Now to keep it going. It isn't going to be easy. He mentioned divorce. He asked why I don't "trust me to make the decisions." I told him because my wishes and thoughts have been brushed aside too often. I have to stand up for myself now. He asked for concrete examples. The first one I brought up happened when my kids were in grade school and I got real sick-I was hot then cold on the couch-3 afghans and all he could say was "you can't be that cold." He went to work, Teri was going to take the kids as a treat, she wasn't feeling well and was going to cancel, I asked her to take them so I could get rest. She said that if I was that sick, she was taking me to the ER. I had pnemonia.(sp?) "Oh your bringing up something that far back!" was the response. OK, how about when we were looking at houses and I specificly said that we didn't want laundry in the basement, when we looked at the house everyone saw every nook of the basement except for me and I was told by you,"You don't need to see that part honey, its a good closet. I like this house." When I brought up the laundry area, you said it was a good place-in the basement! (that was 11 years ago this month) I didn't bring up the other times. But there are alot of times when the 'taking care of' didn't work. At least 1 other time I ended up in the hospital in life/death situation that could've been avoided if he had listened to me. But I wasn't sick enough according to what he saw. So yeah, a little of the trust in his judgement is gone.

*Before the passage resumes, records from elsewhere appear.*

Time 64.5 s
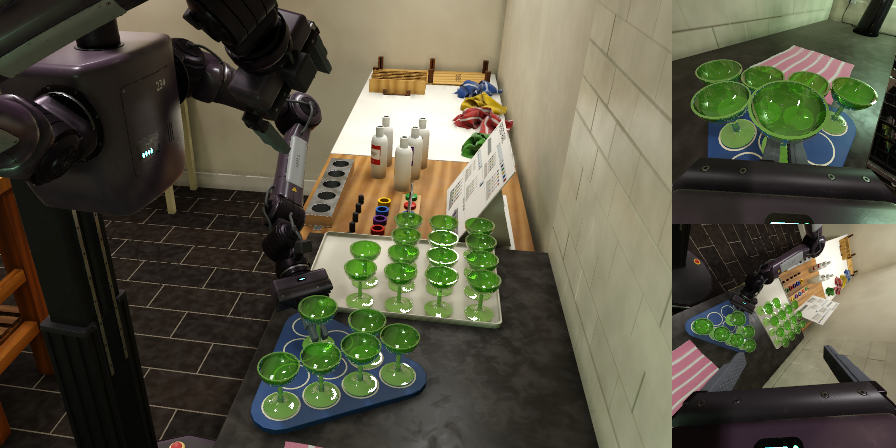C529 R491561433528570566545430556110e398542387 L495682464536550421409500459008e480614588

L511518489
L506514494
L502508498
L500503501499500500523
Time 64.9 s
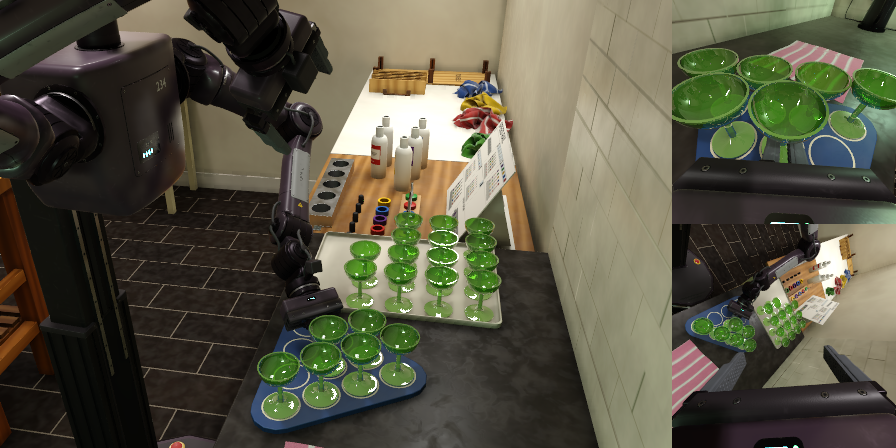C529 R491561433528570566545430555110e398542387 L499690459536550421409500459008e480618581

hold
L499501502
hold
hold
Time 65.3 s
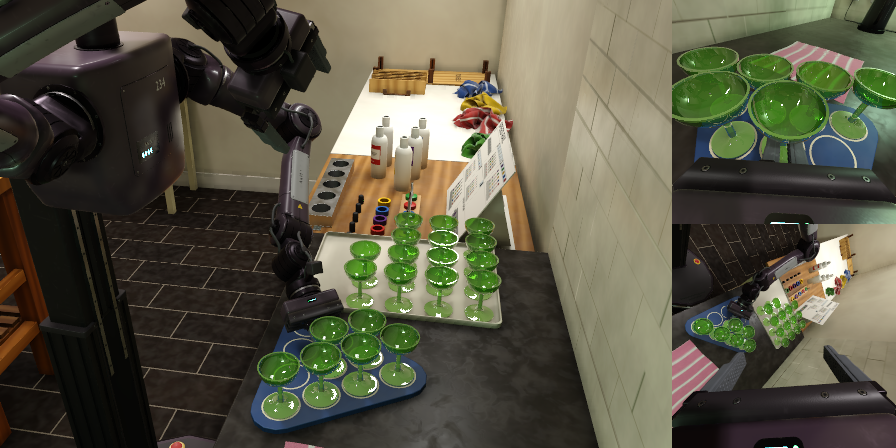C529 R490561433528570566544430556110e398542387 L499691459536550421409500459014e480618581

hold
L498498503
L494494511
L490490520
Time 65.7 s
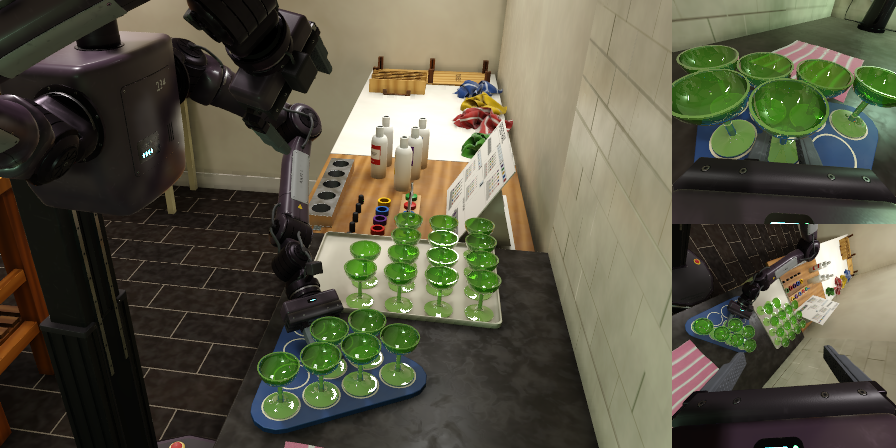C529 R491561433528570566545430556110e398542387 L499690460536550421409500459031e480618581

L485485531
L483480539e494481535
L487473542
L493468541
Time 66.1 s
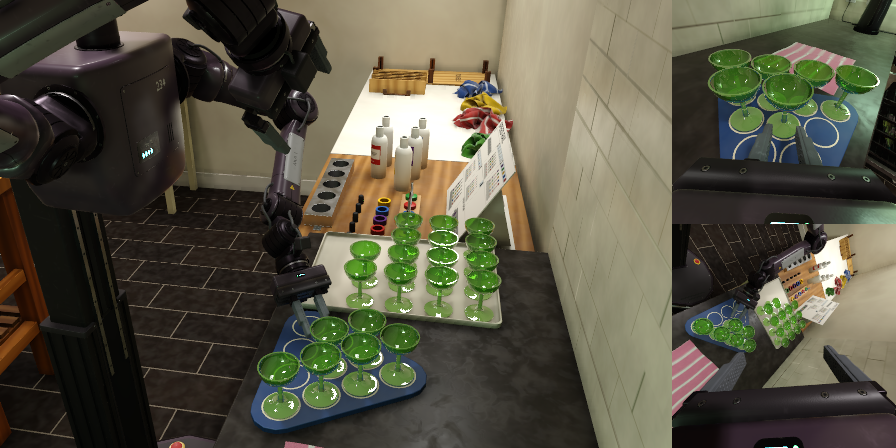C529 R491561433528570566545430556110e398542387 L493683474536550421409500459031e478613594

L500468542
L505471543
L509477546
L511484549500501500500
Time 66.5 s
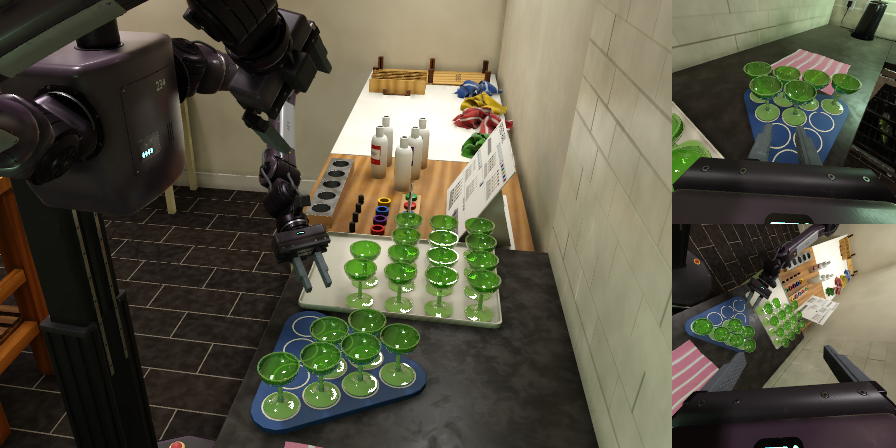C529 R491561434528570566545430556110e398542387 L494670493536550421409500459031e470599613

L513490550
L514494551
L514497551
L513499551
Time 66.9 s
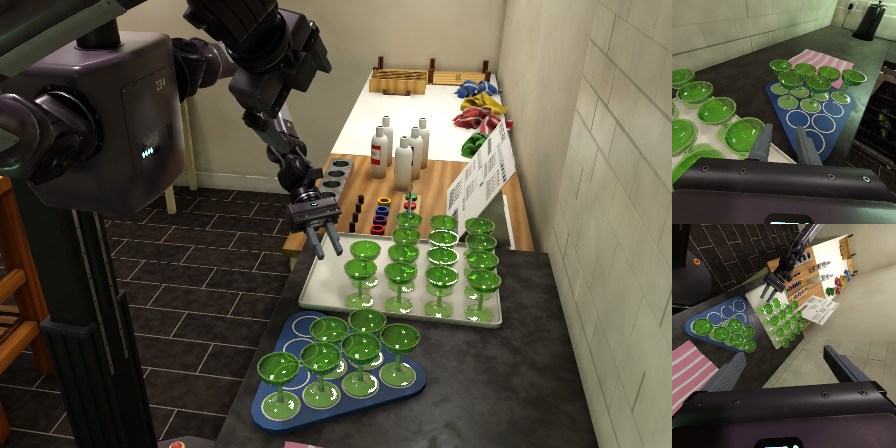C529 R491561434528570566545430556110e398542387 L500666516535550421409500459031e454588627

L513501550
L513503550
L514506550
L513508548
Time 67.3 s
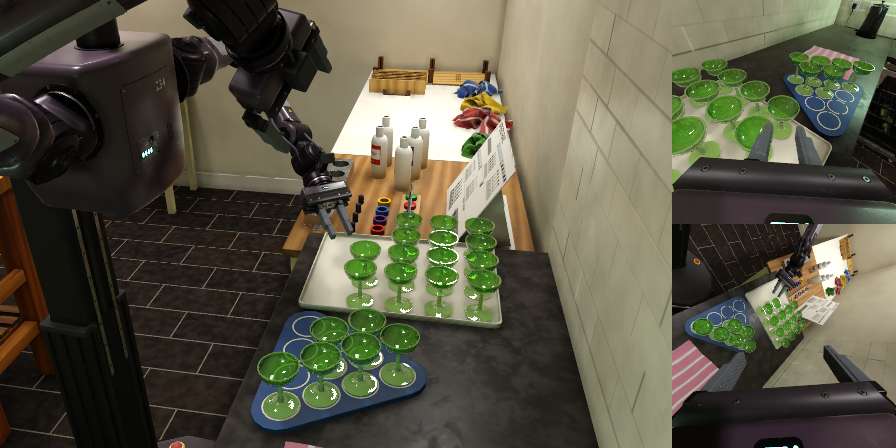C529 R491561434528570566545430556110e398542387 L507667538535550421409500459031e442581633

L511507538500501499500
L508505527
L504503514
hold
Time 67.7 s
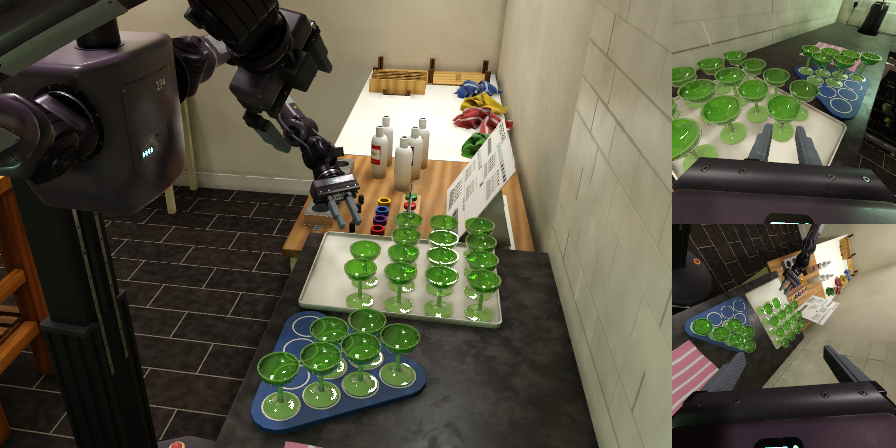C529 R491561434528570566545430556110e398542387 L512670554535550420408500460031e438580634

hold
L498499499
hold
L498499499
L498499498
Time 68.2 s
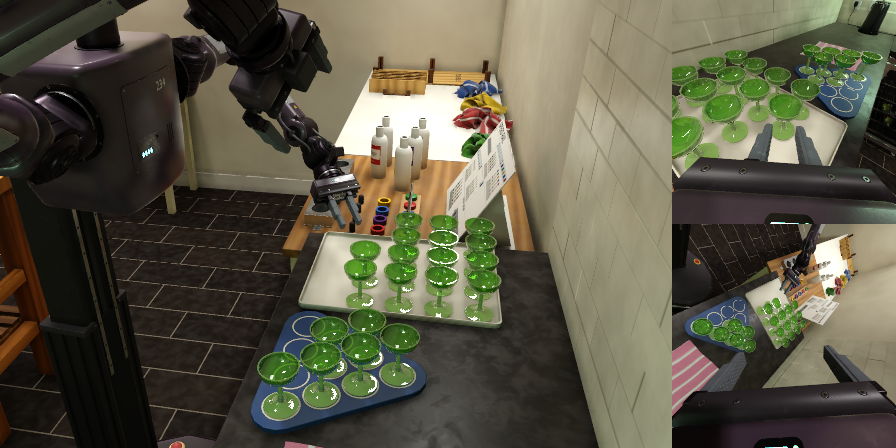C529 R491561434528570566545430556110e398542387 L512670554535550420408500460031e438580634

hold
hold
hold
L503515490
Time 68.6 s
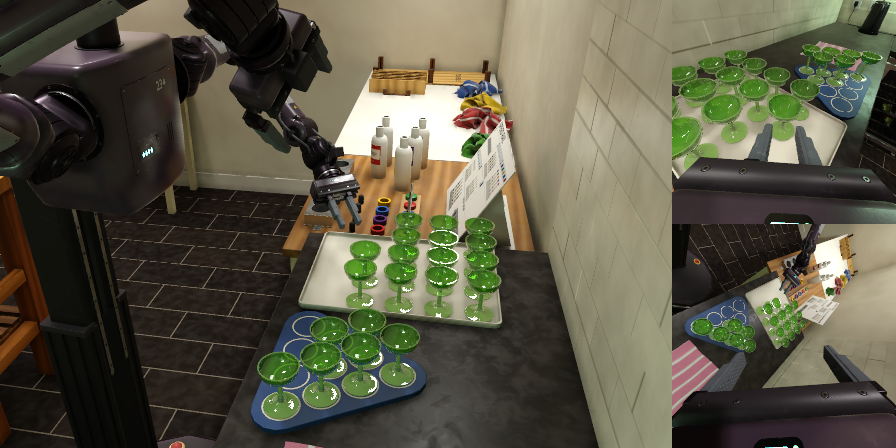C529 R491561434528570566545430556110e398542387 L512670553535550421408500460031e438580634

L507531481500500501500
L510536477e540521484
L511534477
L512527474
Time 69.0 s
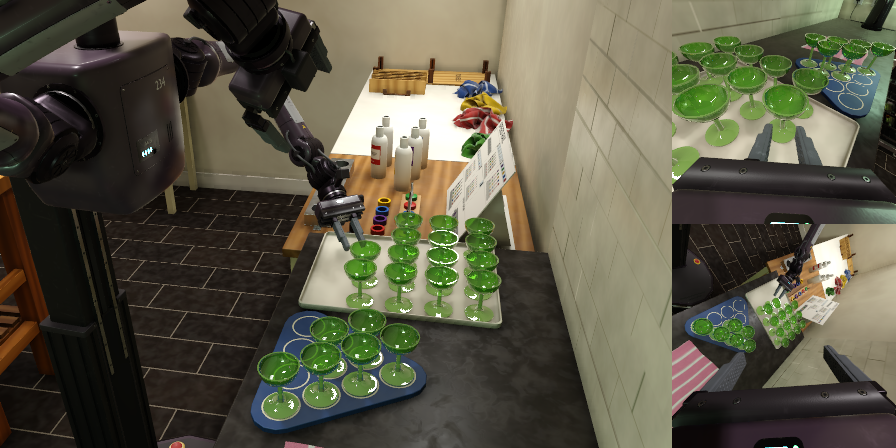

I know that he is scared. He wants to hold on tight. I tried to tell him that the tighter he grabs the more he loses. That being married doesn't mean that each partner stops being an individual. He doesn't see it that way because according to him "I don't want to go back into the cacoon." He never was truly a free individual. And there is the problem-I had found my individuality. hard won, but, I had found it and I am digging it back out to the light. But as I do so, I have to be careful-he needs to find his and I need to help him.